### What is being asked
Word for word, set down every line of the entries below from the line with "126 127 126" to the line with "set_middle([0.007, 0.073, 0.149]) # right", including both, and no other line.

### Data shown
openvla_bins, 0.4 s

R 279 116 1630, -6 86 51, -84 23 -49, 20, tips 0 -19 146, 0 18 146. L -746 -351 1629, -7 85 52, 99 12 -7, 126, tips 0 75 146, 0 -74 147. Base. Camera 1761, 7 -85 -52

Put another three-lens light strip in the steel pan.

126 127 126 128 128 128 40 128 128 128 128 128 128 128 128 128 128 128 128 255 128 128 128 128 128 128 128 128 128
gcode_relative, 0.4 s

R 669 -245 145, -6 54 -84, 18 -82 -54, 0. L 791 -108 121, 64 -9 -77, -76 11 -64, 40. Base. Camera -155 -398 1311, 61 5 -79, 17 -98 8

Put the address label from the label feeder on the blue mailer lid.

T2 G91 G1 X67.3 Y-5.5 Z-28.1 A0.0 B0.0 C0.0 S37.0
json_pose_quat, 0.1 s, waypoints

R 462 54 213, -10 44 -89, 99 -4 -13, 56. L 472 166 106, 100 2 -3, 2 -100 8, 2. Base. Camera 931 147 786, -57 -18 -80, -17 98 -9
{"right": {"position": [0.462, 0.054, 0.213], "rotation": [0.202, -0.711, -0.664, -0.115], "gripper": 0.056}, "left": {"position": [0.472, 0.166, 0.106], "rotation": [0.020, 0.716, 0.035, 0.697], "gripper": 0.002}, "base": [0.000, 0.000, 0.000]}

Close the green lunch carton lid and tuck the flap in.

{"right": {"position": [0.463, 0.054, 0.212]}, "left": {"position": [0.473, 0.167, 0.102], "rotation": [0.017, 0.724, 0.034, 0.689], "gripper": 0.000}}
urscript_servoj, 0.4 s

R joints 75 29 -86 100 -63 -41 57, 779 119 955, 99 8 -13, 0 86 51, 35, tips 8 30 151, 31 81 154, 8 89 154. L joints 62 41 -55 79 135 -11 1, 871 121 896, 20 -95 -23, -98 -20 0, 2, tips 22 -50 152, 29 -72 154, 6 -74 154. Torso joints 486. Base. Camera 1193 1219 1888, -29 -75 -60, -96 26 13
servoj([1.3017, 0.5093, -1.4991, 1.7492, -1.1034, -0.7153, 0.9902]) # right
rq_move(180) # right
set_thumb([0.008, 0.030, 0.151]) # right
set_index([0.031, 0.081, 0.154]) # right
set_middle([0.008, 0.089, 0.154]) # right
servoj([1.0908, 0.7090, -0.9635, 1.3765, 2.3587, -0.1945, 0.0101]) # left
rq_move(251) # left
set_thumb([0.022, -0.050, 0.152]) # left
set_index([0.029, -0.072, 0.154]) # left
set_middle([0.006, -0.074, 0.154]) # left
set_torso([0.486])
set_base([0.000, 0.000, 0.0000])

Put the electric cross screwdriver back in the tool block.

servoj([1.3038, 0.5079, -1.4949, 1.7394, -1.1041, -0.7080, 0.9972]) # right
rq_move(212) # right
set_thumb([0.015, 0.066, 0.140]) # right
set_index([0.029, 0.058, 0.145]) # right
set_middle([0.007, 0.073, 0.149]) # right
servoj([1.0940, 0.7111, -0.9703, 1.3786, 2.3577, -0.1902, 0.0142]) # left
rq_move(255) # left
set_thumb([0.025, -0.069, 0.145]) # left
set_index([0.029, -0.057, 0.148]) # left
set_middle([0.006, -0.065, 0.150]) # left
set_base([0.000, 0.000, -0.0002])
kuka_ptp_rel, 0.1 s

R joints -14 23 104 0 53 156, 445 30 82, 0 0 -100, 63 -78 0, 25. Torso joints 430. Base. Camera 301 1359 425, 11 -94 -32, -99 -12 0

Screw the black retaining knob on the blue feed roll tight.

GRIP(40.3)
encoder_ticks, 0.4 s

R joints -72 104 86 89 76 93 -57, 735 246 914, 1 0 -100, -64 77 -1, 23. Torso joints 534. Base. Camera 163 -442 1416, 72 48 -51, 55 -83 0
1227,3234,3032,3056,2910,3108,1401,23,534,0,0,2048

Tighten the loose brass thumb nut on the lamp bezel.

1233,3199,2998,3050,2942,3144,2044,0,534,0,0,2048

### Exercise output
126 127 126 128 128 128 40 128 128 128 128 128 128 128 128 128 128 128 128 255 128 128 128 128 128 128 128 128 128
gcode_relative, 0.4 s

R 669 -245 145, -6 54 -84, 18 -82 -54, 0. L 791 -108 121, 64 -9 -77, -76 11 -64, 40. Base. Camera -155 -398 1311, 61 5 -79, 17 -98 8

Put the address label from the label feeder on the blue mailer lid.

T2 G91 G1 X67.3 Y-5.5 Z-28.1 A0.0 B0.0 C0.0 S37.0
json_pose_quat, 0.1 s, waypoints

R 462 54 213, -10 44 -89, 99 -4 -13, 56. L 472 166 106, 100 2 -3, 2 -100 8, 2. Base. Camera 931 147 786, -57 -18 -80, -17 98 -9
{"right": {"position": [0.462, 0.054, 0.213], "rotation": [0.202, -0.711, -0.664, -0.115], "gripper": 0.056}, "left": {"position": [0.472, 0.166, 0.106], "rotation": [0.020, 0.716, 0.035, 0.697], "gripper": 0.002}, "base": [0.000, 0.000, 0.000]}

Close the green lunch carton lid and tuck the flap in.

{"right": {"position": [0.463, 0.054, 0.212]}, "left": {"position": [0.473, 0.167, 0.102], "rotation": [0.017, 0.724, 0.034, 0.689], "gripper": 0.000}}
urscript_servoj, 0.4 s

R joints 75 29 -86 100 -63 -41 57, 779 119 955, 99 8 -13, 0 86 51, 35, tips 8 30 151, 31 81 154, 8 89 154. L joints 62 41 -55 79 135 -11 1, 871 121 896, 20 -95 -23, -98 -20 0, 2, tips 22 -50 152, 29 -72 154, 6 -74 154. Torso joints 486. Base. Camera 1193 1219 1888, -29 -75 -60, -96 26 13
servoj([1.3017, 0.5093, -1.4991, 1.7492, -1.1034, -0.7153, 0.9902]) # right
rq_move(180) # right
set_thumb([0.008, 0.030, 0.151]) # right
set_index([0.031, 0.081, 0.154]) # right
set_middle([0.008, 0.089, 0.154]) # right
servoj([1.0908, 0.7090, -0.9635, 1.3765, 2.3587, -0.1945, 0.0101]) # left
rq_move(251) # left
set_thumb([0.022, -0.050, 0.152]) # left
set_index([0.029, -0.072, 0.154]) # left
set_middle([0.006, -0.074, 0.154]) # left
set_torso([0.486])
set_base([0.000, 0.000, 0.0000])

Put the electric cross screwdriver back in the tool block.

servoj([1.3038, 0.5079, -1.4949, 1.7394, -1.1041, -0.7080, 0.9972]) # right
rq_move(212) # right
set_thumb([0.015, 0.066, 0.140]) # right
set_index([0.029, 0.058, 0.145]) # right
set_middle([0.007, 0.073, 0.149]) # right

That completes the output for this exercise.